Оказалось, что препубертатные неотеники, то есть долгоживущие дети, лет через десять-пятнадцать начинали деградировать. У внешне физически здоровых образцов начинались проблемы с выработкой гормонов счастья. Казалось бы, живи себе ребёнком долго-долго, играй, учись, наслаждайся юным телом… Но, почему-то, начинали катастрофически падать титры эндорфинов, дофамина, окситацина и серотонина. Несчастные дети становились замкнутыми, агрессивными, не способными к социальным контактам. Полная катастрофа. Процентов десять подопытных пополнила клиники для буйных психов. Ещё примерно пятая часть становились просто тихими катотониками. А у оставшихся наблюдался интересный синдром концептуального кретинизма, они проникались некой суперидеей, придуманной ими самими, но чаще привносимой из вне, в первую очередь человеком, которому неотеники безмерно доверяли. За этот синдром и уцепились спецы Управления Имперской Разведки. Чем просто утилизировать неотеников в газовых камерах или усыплять их инъекциями, их начинали пропитывать нужными идеологическими установками, которыми они проникались до мозга костей, и внедрять их поодиночке в разведгруппы. Эффект оказался потрясающе положительным. Во-первых, это были не вызывающие подозрения у противника дети. Во-вторых, это не способные на предательство существа. И, самое главное, они всегда будут следовать своей суперидее, даже если это будет стоить им жизни. В группе Косты таким элементом был, как вы уже догадались, Бобас. Поначалу Коста был очень недоволен таким соседством, но вскоре привык к услугам этого молчаливого помощника, тем более, что первоначальное мнение Косты об его умственной неполноценности было полностью развеяно. Бобас был, конечно, вещью в себе, но весьма вдумчивой, осторожной и надёжной. Единственное, что беспокоило Косту, что мальчишки могли заметить, что Бобас не растёт, но до последнего времени ни Койт, ни Марсик данный вопрос не поднимали.

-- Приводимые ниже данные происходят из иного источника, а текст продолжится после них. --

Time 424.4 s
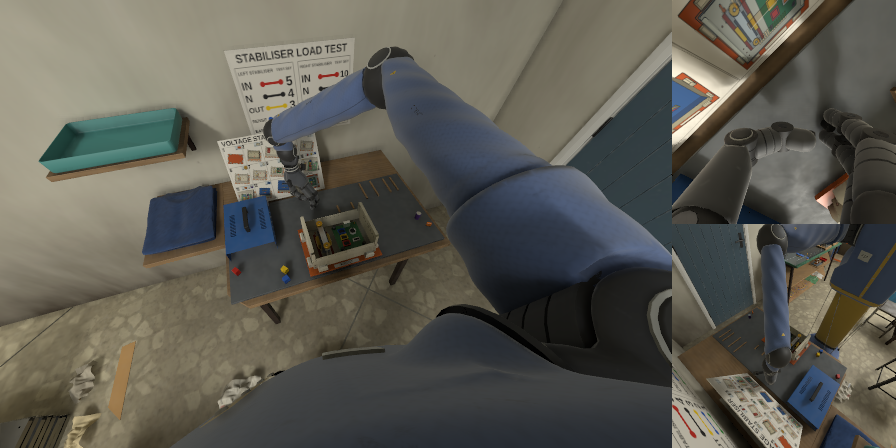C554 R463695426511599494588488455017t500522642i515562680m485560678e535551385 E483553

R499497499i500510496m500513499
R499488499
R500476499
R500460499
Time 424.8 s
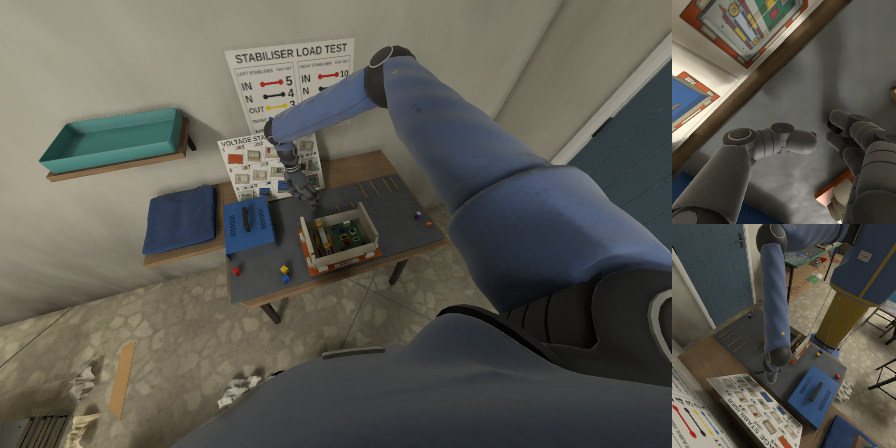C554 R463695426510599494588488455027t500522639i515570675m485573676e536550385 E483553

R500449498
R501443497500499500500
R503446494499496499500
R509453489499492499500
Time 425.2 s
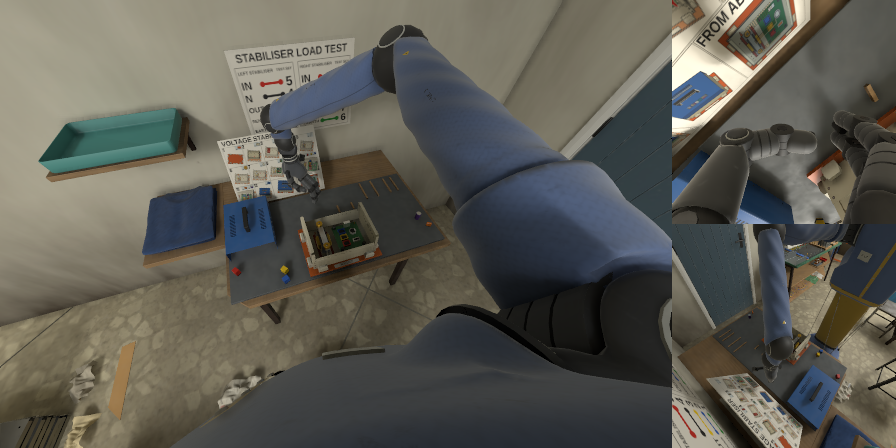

Ну а Империи, дабы возобновить исследования по программе долголетия и заполучить возможность торговаться с землянами, скажем снова, не оставалось ничего другого, как ввязаться в долгую войну за Чёрные Холмы с весьма сильной и сплочённой Республикой, которую проблема неотении, во всяком случае в то время, видимо не интересовала. И пошли через границу многочисленные имперские разведгруппы, сколоченные часто абы как, из того, что было, не исключая молодняка, едва-едва закончившего спецшколу.

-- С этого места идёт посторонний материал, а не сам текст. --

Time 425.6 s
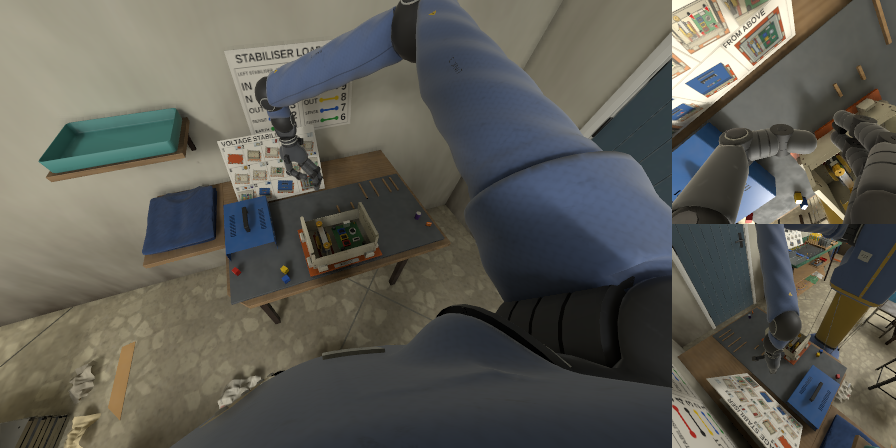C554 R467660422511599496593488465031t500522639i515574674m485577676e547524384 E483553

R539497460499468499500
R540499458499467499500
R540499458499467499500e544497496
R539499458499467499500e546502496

УИР Империи была организация весьма закрытая, по сути дела даже сектантская, со своими тайнами, клятвами, идиотическими ритуалами и легендами. В целях избежать лишней огласки и всякого рода юридических коллизий, пополнять свои ряды уировцы предпочитали отпрысками собственного инкубатория, чьи мозги промывались с пелёнок.
Коста был одним из таких. С малолетства он воспитывался в преклонении перед имперскими идеями, создавался как плоть от плоти государства, его меркантильной идеологии, когда «я» преобладало над «мы», когда чинопочитание и сребролюбие преподносились как высшая благодетель. И Коста стал прилежным учеником. Он умел обольщать, он умел привязывать к себе людей, но он был научен перешагивать остывающий труп любого, кто был к нему близок, но перестал представлять какой-либо интерес, тем более, если этот человек становился поперёк дороги.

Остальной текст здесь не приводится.